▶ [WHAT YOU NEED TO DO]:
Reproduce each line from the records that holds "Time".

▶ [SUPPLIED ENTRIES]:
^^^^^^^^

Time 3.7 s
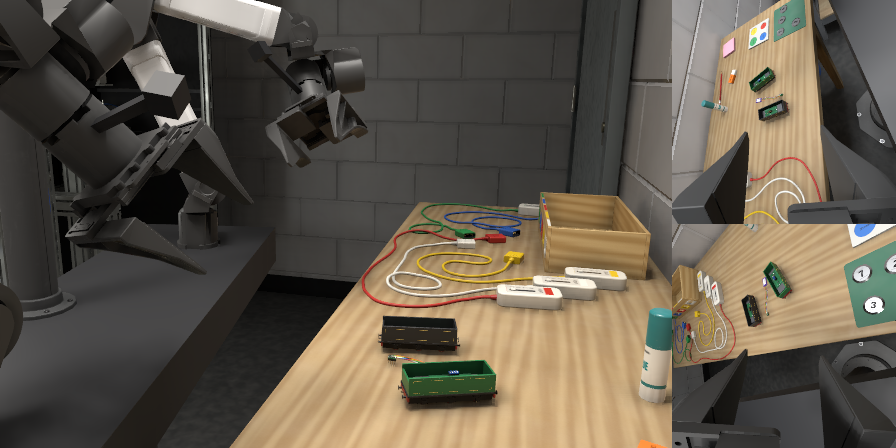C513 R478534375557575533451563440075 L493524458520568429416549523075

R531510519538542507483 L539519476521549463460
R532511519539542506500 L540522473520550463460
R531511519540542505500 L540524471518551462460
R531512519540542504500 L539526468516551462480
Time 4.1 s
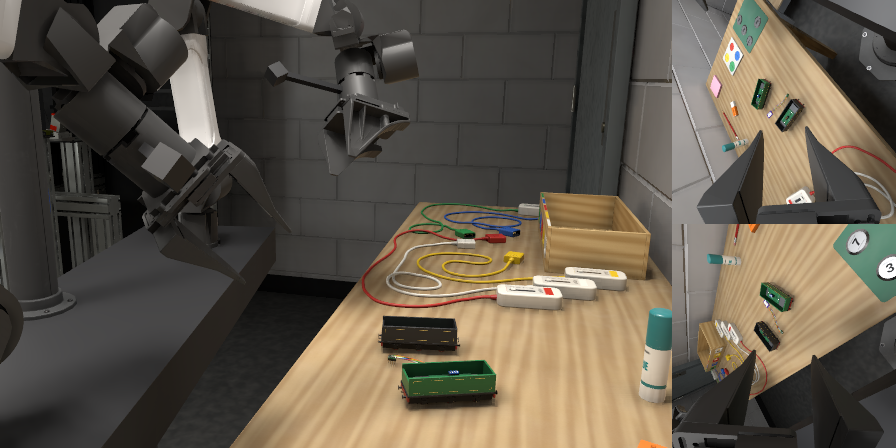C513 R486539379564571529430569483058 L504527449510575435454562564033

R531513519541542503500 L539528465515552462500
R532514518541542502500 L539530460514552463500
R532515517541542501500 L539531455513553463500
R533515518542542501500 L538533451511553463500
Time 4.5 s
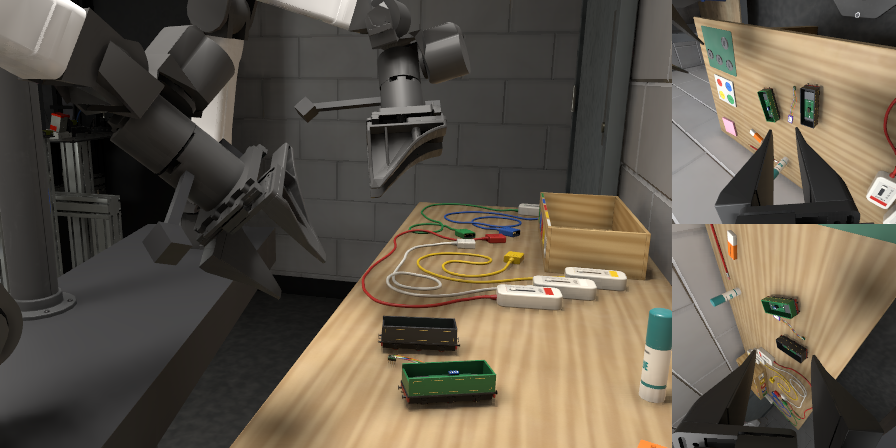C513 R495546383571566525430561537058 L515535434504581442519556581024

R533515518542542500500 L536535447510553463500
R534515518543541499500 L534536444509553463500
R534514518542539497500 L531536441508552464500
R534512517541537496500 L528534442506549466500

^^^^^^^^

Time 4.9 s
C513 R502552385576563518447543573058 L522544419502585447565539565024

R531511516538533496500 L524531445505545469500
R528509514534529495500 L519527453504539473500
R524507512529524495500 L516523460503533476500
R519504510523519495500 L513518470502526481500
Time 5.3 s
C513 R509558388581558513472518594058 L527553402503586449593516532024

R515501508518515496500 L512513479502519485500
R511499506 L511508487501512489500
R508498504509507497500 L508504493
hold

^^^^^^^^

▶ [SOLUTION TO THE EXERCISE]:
Time 3.7 s
Time 4.1 s
Time 4.5 s
Time 4.9 s
Time 5.3 s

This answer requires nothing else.